Multiplex Write for Us
Multiplexing is a way of sending multiple signals or information streams over a shared communication medium at the same time. Thus, it sends a single complex password that the receiver recovers and separates in a process called demultiplexing.
Networks use multiplexing for two reasons:
Any network device can talk to any other network device without having to dedicate a connection for each pair.
To cut costs by maximizing the service of an expensive resource. For example, to send many signals on each cable or fiber that runs between major metropolitan areas or through a satellite uplink.
Each packet (cluster) of signals is a multiplex.
Several television channels can share the same multiplex (same frequency band).
Multiple phone calls can share a single wire.
Types of multiplexing
Multiplexing originated as a telegraphy method (1870) and is widely present in all telecommunications today.
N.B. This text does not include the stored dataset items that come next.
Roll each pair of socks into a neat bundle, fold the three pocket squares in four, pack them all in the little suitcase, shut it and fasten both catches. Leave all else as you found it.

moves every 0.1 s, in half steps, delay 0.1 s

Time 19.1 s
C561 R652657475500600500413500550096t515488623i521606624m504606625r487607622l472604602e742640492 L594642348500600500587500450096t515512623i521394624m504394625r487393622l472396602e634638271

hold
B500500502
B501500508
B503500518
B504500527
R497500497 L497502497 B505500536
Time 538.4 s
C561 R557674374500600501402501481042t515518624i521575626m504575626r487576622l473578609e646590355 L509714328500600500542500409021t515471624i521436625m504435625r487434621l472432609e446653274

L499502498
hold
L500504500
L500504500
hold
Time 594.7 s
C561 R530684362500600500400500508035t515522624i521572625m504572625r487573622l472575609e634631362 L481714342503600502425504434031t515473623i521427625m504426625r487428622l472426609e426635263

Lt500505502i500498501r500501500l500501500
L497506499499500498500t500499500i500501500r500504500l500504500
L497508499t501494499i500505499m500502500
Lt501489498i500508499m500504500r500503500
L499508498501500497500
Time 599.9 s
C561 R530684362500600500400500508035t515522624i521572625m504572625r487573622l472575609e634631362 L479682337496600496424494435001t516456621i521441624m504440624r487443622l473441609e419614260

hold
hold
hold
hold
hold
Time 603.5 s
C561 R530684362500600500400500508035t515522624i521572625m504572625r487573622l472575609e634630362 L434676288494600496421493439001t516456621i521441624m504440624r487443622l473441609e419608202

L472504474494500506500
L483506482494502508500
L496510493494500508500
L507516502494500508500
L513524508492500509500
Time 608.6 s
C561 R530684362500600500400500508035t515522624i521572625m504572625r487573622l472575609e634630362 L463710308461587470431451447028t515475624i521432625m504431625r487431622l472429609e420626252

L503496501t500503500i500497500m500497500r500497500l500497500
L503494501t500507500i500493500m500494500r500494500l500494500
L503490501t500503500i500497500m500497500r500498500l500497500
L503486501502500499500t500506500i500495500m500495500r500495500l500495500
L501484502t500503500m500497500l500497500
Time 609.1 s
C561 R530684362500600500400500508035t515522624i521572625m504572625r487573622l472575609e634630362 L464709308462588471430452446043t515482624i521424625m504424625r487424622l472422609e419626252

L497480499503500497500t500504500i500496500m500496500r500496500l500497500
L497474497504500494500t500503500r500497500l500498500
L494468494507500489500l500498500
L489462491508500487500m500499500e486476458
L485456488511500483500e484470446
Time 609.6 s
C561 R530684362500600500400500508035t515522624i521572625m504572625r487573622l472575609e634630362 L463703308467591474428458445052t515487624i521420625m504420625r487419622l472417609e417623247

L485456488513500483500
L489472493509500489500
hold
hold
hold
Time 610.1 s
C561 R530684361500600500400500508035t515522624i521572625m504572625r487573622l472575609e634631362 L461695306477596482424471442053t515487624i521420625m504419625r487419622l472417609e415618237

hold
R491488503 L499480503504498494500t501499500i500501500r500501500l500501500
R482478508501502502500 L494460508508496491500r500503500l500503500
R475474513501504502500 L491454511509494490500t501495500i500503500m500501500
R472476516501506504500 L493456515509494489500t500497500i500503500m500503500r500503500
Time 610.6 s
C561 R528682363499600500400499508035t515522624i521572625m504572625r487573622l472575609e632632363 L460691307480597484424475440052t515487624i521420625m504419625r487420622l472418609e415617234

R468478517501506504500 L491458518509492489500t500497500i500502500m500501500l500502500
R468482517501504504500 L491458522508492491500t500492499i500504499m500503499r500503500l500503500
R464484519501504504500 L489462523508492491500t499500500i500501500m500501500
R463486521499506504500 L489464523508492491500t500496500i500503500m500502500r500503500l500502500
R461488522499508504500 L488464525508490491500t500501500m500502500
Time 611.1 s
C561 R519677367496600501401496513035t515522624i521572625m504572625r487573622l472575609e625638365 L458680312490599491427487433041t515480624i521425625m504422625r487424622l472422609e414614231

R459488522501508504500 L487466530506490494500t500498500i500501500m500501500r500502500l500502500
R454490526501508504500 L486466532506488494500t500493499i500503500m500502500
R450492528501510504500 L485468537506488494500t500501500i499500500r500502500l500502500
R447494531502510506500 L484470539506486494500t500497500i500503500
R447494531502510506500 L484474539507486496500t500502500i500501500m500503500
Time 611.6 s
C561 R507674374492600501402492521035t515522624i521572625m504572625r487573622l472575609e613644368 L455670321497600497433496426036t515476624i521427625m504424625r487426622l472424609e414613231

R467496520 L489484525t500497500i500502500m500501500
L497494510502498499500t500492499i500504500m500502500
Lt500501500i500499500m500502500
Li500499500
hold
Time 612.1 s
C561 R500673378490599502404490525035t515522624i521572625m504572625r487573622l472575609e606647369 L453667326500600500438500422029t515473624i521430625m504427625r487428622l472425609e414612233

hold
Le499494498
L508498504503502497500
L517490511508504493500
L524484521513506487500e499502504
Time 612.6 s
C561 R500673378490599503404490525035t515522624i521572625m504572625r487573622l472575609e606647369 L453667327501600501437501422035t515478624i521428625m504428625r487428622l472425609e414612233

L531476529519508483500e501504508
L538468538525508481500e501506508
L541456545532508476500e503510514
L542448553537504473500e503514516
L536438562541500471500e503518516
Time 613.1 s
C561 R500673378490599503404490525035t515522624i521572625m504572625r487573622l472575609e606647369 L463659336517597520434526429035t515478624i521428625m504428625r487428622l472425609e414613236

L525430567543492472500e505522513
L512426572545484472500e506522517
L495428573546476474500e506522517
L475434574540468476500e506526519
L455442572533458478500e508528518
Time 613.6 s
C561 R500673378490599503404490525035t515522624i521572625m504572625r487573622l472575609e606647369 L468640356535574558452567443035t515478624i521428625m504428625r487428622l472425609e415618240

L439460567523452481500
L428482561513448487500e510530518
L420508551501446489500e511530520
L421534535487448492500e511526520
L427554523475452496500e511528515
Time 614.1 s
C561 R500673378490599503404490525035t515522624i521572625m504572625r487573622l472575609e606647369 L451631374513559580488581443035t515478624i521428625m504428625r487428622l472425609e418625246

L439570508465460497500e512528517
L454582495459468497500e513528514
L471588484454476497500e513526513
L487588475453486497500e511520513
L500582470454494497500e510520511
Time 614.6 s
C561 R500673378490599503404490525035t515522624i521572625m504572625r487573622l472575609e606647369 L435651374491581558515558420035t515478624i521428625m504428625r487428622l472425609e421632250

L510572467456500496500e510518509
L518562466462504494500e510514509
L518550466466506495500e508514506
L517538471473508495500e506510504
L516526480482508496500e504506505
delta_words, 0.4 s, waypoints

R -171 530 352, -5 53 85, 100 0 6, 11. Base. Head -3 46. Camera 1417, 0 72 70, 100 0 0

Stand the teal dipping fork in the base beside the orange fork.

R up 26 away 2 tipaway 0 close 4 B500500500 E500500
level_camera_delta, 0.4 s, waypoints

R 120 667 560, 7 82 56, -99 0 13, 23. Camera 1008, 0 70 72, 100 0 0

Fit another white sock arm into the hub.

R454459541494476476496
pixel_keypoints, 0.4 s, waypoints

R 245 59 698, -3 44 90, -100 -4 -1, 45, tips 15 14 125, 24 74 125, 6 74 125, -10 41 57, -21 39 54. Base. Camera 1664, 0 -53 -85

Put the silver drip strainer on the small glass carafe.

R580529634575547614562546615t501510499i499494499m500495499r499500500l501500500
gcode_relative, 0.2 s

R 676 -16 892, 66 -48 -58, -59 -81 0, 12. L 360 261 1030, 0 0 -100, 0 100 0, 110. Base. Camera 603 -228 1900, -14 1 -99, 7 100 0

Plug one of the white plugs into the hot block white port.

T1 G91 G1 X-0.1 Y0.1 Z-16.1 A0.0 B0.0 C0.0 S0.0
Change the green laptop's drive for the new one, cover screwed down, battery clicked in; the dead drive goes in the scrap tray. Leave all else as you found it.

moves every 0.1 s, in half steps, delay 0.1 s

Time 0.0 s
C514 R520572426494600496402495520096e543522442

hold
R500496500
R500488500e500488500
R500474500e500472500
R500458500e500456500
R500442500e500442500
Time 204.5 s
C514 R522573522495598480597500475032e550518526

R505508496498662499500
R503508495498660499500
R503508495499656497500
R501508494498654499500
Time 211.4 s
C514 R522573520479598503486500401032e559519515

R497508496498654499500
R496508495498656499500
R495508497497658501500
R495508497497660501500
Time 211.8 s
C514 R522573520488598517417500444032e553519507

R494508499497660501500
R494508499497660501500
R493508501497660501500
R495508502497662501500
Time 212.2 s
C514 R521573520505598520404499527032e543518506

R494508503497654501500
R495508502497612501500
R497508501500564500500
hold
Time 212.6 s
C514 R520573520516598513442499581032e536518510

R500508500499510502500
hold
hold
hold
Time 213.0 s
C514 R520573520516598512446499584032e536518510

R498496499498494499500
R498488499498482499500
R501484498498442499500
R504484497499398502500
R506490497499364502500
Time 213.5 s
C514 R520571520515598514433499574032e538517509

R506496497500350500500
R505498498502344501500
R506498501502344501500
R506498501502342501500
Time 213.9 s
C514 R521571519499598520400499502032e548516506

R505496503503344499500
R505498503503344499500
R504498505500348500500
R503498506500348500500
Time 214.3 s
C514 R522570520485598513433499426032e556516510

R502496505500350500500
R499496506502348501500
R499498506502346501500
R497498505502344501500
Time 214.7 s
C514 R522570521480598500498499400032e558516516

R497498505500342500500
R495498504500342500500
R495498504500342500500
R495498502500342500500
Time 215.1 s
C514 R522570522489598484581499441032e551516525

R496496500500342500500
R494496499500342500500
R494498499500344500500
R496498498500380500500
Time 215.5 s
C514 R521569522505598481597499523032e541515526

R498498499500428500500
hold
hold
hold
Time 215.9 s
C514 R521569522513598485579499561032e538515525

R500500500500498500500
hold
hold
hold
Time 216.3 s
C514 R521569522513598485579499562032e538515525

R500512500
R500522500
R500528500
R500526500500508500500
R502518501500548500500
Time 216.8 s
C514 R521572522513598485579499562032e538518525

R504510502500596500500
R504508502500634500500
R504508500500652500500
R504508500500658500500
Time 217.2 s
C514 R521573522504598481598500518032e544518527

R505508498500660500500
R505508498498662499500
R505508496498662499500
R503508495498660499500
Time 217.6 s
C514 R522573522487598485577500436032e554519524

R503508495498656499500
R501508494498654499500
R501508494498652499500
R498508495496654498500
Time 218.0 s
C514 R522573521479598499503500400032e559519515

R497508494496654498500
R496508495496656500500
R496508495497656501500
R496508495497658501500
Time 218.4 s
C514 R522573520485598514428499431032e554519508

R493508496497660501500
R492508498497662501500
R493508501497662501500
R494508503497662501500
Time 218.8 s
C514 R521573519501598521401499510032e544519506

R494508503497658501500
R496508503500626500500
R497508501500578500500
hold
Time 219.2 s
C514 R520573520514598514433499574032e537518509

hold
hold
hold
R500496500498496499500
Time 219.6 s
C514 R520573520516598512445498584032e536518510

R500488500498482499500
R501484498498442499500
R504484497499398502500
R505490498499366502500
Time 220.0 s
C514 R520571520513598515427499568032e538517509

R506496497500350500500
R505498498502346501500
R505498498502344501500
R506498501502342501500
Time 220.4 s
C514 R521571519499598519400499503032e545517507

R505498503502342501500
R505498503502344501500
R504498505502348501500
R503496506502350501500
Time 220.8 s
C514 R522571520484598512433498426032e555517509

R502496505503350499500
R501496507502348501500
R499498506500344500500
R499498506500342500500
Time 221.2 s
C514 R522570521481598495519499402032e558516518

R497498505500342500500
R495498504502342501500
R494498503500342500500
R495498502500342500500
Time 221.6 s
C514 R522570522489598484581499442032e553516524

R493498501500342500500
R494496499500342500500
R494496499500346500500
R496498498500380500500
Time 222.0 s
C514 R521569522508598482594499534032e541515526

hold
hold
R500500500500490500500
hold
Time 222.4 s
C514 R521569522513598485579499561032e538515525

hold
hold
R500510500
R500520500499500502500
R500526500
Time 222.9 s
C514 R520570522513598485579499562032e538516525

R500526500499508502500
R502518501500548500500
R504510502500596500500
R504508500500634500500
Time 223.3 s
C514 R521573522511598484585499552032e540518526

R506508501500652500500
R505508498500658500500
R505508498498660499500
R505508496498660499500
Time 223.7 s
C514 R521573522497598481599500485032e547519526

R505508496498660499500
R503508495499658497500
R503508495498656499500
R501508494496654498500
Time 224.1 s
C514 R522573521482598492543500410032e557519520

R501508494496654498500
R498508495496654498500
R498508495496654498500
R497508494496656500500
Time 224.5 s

A machine that performs multiplexing is a multiplexer or MUX. A machine that serves the reverse operation is a demultiplexer, DEMUX, or DMX.
In analog radio transmission, signals multiplexes using frequency division multiplexing (FDM). A communications link’s bandwidth is divided into subchannels of different frequency widths, each carrying one signal simultaneously. Analog cable television works in the same way, sending multiple material channels over the same coaxial cable strands.
All of these techniques use the same concept. FDM works in broadcasting and television, while WDM works in telecommunications and computer networks that use laser systems (which generate the signals sent through fiber optic cables).
There are also wide WDMs (CWDM) and dense WDMs (DWDM), which put relatively fewer or more channels of information, respectively, in between at the same time. Other variations use the polarization of light to a multiplex.
In digital transmission, signals multiplexes using time-division multiplexing (TDM), in which multiple signals run on the same channel in alternate time slots. For instance, TDM works on SONET links to be a mainstay of corporate Internet and WAN connectivity.
Code division multiplexing (CDM) uses identification codes to differentiate one signal from another on a shared medium. Every signal get a sequence of bits called spreading code that combines with the original signal to produce a new stream of coded data; a receiver that knows the code can recover the original signal by subtracting the spreading code (a process called spreading). The CDM is useful in broadcasting and digital television and third-generation mobile-cellular networks. In cases where CDM allows multiple signals from multiple sources, we call it Code Division Multiple Access (CDMA).